Delphi Sources - A Few dbExpress Demos - English Delphi Programming Guide

A Few dbExpress Demos

Let's look at a demonstration that highlights the key features of these components and shows how to use the ClientDataSet to provide caching and editing support for the unidirectional datasets. Later, I'll show you an example of native use of the unidirectional query, with no caching and editing support required.

The standard visual application based on dbExpress uses this series of components:

The SQLConnection component provides the connection with the database and the proper dbExpress driver.
The SQLDataSet component, which is hooked to the connection (via the SQLConnection property), indicates which SQL query to execute or table to open (using the CommandType and CommandText properties discussed earlier).
The DataSetProvider component, connected with the dataset, extracts the data from the SQLDataSet and can generate the proper SQL update statements.
The ClientDataSet component reads from the data provider and stores all the data (if its PacketRecords property is set to –1) in memory. You'll need to call its ApplyUpdates method to send the updates back to the database server (through the provider).
The DataSource component allows you to surface the data from the ClientDataSet to the visual data-aware controls.

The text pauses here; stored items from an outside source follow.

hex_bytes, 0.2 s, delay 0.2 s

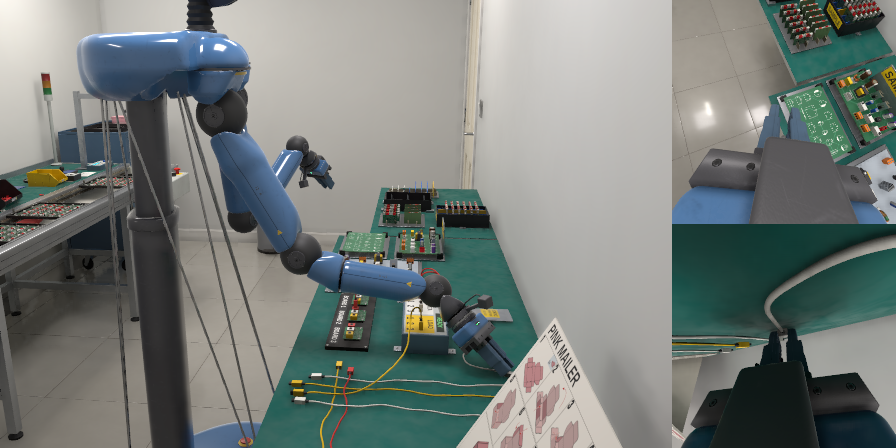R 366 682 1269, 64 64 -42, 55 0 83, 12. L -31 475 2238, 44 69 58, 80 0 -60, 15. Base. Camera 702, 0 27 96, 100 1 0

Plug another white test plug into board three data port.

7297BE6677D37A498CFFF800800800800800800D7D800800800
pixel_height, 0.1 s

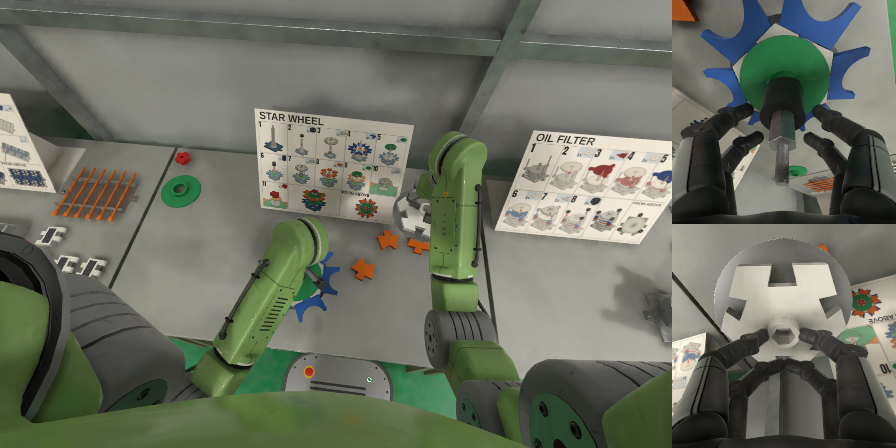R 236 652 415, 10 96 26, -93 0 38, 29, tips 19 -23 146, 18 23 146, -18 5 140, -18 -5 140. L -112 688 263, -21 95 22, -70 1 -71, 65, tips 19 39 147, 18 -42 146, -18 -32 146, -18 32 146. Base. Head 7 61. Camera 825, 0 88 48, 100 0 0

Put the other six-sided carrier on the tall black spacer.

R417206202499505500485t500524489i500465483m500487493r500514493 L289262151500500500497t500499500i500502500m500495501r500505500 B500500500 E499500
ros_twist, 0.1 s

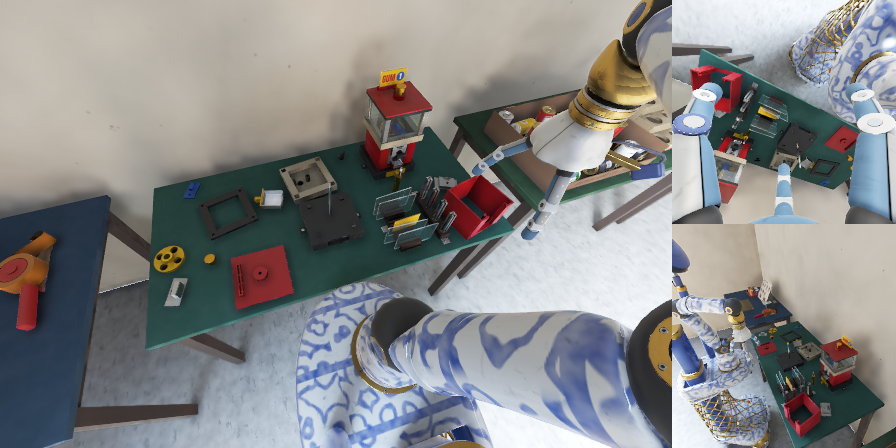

As I mentioned earlier, the picture can be simplified by using the SimpleDataSet component, which replaces the two datasets and the provider (and possibly even the connection). The SimpleDataSet component combines most of the properties of the components it replaces.

Using a Single Component or Many Components

For this first example, drop a SimpleDataSet component on a form and set the connection name of its Connection subcomponent. Set the CommandType and CommandText properties to specify which data to fetch, and set the PacketRecords property to indicate how many records to retrieve in each block.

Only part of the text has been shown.